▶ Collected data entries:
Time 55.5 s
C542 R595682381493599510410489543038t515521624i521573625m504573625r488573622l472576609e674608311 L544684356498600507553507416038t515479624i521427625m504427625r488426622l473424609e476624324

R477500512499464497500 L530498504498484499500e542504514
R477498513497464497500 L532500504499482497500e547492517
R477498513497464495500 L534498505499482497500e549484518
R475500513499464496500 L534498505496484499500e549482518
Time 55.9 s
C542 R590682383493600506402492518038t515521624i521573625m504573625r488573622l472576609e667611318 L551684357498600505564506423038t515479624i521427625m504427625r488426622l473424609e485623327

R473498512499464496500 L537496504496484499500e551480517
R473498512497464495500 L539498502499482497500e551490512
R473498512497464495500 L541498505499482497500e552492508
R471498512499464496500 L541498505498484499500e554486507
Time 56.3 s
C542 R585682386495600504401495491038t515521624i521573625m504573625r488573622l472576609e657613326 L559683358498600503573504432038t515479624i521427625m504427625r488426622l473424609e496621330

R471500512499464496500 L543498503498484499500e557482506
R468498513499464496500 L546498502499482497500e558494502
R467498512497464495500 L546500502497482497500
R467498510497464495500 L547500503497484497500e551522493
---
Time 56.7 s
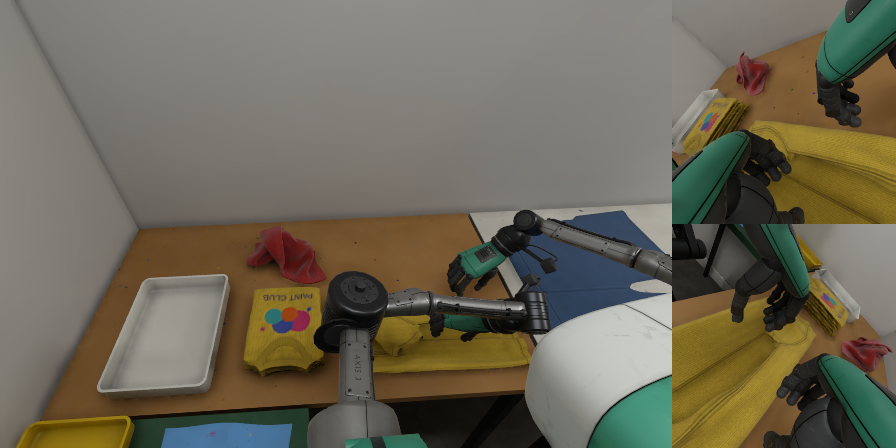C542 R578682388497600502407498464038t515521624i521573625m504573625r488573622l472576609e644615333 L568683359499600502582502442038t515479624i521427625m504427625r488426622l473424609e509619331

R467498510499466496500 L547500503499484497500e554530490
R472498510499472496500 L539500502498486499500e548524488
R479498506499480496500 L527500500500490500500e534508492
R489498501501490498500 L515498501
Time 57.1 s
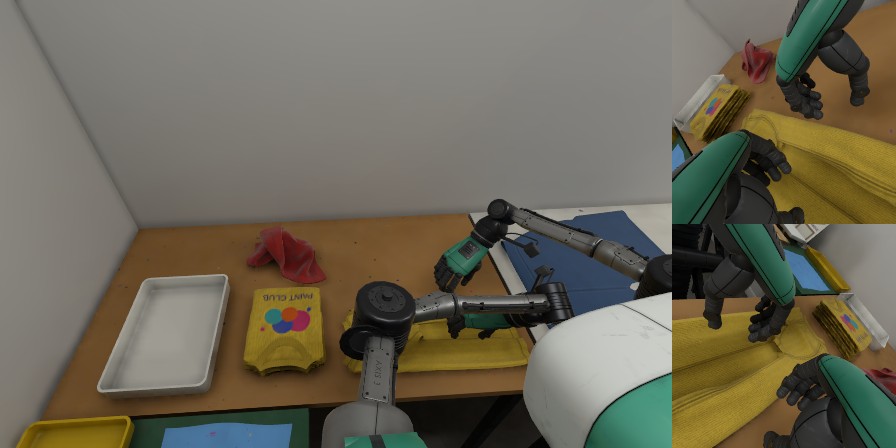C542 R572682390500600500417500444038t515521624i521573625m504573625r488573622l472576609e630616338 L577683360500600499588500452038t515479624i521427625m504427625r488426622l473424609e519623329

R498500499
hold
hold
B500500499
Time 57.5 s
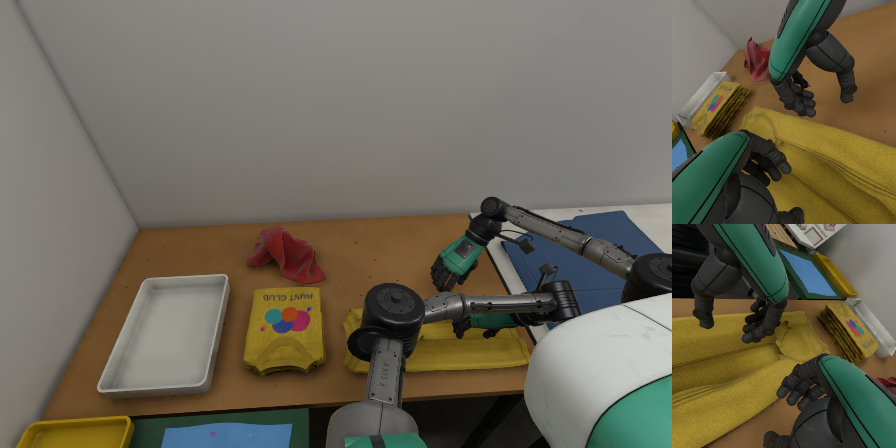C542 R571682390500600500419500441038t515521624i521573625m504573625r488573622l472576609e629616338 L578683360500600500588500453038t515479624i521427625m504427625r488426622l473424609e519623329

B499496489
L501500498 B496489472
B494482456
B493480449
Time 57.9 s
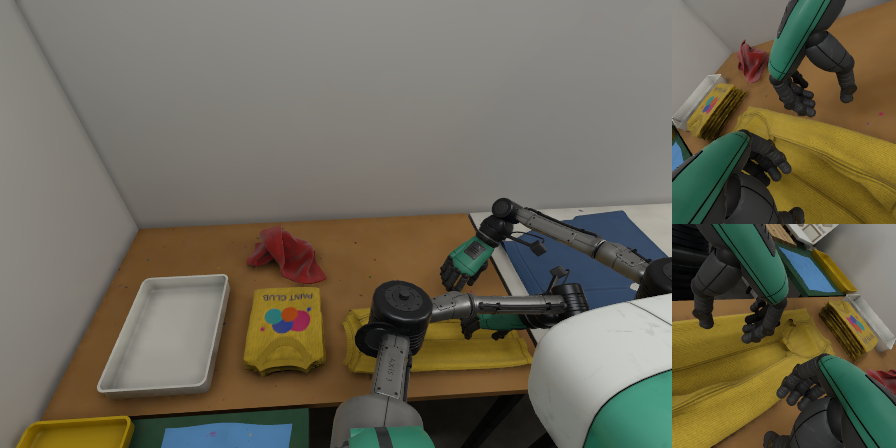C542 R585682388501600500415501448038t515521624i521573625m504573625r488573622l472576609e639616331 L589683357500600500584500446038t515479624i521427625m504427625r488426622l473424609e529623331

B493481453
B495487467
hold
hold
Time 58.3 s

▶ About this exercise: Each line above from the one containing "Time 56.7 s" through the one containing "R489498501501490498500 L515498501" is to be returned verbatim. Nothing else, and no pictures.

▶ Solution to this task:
Time 56.7 s
C542 R578682388497600502407498464038t515521624i521573625m504573625r488573622l472576609e644615333 L568683359499600502582502442038t515479624i521427625m504427625r488426622l473424609e509619331

R467498510499466496500 L547500503499484497500e554530490
R472498510499472496500 L539500502498486499500e548524488
R479498506499480496500 L527500500500490500500e534508492
R489498501501490498500 L515498501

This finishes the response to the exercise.